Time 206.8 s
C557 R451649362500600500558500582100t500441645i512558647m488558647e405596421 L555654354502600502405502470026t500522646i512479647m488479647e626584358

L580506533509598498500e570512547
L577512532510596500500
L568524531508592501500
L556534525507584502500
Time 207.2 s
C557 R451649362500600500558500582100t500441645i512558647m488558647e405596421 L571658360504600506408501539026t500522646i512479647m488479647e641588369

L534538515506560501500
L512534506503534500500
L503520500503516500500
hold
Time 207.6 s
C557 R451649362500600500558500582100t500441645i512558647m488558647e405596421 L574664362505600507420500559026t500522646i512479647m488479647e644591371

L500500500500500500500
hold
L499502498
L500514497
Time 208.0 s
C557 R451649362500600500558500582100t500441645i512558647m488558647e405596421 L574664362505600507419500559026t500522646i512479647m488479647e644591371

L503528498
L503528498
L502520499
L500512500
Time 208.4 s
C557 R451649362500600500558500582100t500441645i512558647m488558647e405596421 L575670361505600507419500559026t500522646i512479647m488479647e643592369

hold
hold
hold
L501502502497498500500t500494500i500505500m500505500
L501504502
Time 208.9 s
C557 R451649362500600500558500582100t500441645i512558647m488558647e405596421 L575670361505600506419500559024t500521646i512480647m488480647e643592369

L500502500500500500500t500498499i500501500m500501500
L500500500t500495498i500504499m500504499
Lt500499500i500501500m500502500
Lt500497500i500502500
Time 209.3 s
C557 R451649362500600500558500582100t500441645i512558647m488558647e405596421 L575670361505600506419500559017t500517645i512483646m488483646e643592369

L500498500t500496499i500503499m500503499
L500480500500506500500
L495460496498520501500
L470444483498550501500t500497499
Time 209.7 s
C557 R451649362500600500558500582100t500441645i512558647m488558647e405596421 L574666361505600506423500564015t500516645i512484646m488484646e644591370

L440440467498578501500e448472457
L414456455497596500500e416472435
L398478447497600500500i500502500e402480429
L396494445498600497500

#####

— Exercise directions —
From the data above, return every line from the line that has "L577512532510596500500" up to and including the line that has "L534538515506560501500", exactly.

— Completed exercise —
L577512532510596500500
L568524531508592501500
L556534525507584502500
Time 207.2 s
C557 R451649362500600500558500582100t500441645i512558647m488558647e405596421 L571658360504600506408501539026t500522646i512479647m488479647e641588369

L534538515506560501500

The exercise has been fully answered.